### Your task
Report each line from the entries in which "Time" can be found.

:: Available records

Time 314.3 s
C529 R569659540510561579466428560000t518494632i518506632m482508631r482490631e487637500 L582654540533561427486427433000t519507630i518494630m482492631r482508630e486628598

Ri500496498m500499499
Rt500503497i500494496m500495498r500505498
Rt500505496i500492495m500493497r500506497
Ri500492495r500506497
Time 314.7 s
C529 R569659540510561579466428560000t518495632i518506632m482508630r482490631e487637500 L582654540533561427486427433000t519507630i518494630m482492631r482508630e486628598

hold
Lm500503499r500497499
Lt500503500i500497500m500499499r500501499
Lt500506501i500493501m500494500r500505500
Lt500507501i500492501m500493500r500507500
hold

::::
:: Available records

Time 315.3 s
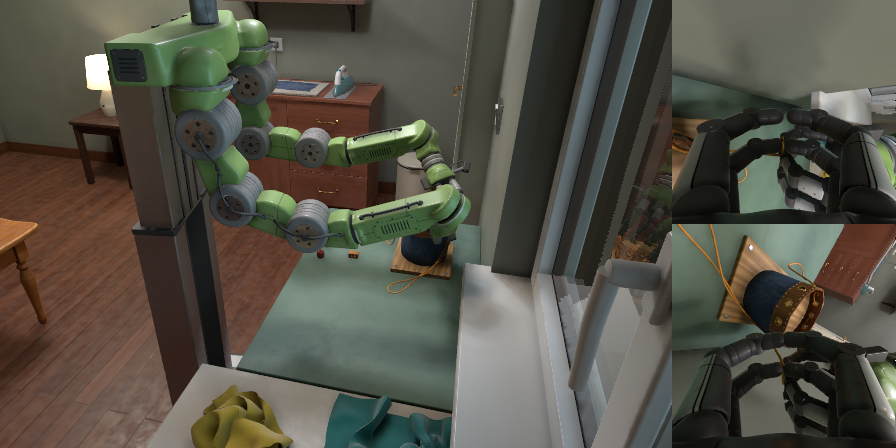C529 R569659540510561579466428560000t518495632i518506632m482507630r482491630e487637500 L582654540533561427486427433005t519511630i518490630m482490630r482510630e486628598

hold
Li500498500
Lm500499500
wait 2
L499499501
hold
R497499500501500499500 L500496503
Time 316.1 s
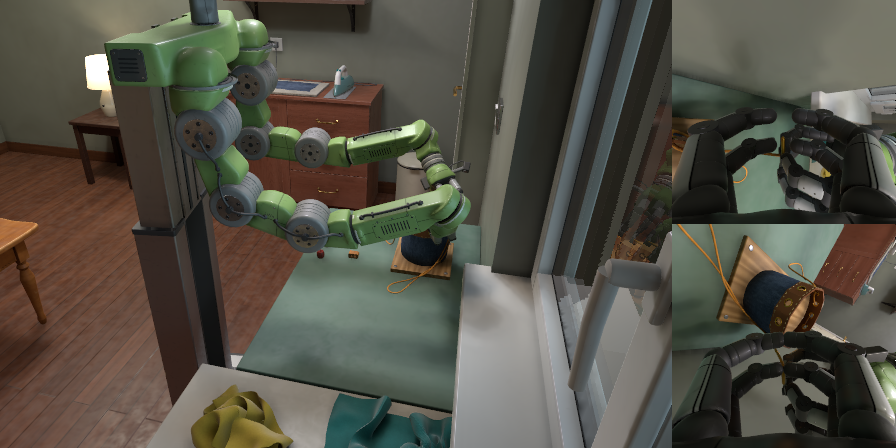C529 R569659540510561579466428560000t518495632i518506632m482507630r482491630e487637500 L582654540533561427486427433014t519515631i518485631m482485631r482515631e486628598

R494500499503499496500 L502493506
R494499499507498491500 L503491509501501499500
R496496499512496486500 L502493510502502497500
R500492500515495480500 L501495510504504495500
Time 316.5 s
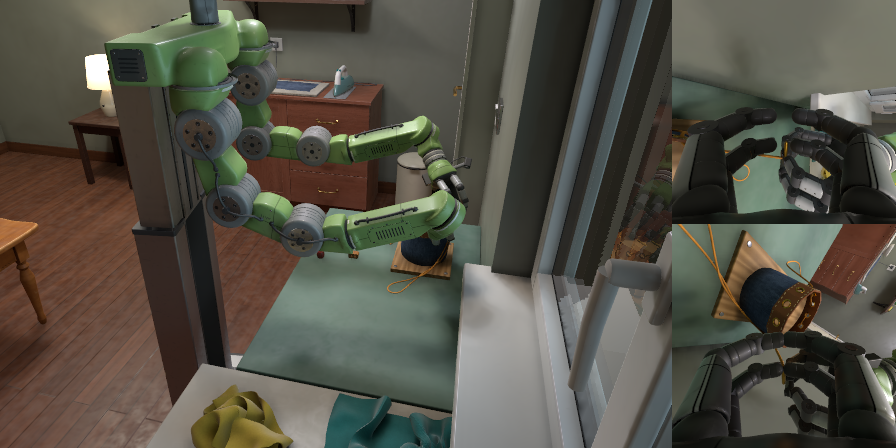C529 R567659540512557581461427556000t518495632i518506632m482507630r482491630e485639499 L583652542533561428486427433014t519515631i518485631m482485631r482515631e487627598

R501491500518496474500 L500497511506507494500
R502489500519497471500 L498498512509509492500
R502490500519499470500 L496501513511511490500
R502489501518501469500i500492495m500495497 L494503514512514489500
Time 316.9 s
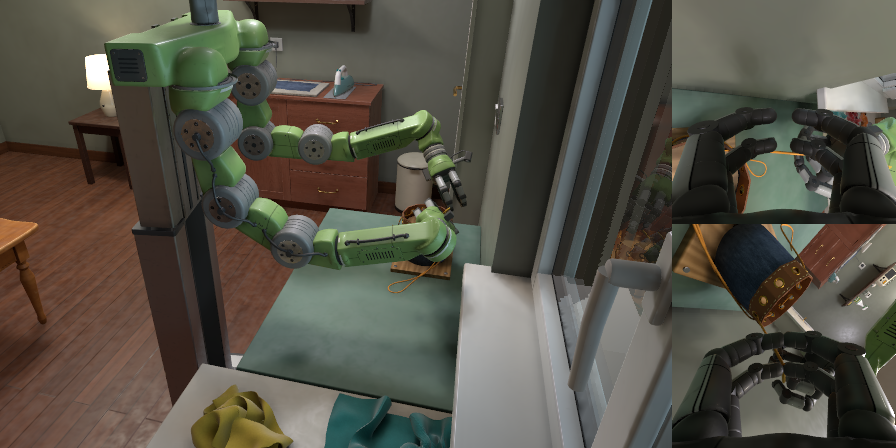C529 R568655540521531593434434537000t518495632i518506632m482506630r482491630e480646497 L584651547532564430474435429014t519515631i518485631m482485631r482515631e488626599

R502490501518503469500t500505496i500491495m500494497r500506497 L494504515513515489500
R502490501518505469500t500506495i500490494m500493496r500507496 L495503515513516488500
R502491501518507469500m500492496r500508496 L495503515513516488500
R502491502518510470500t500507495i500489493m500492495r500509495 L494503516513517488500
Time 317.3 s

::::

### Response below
Time 314.3 s
Time 314.7 s
Time 315.3 s
Time 316.1 s
Time 316.5 s
Time 316.9 s
Time 317.3 s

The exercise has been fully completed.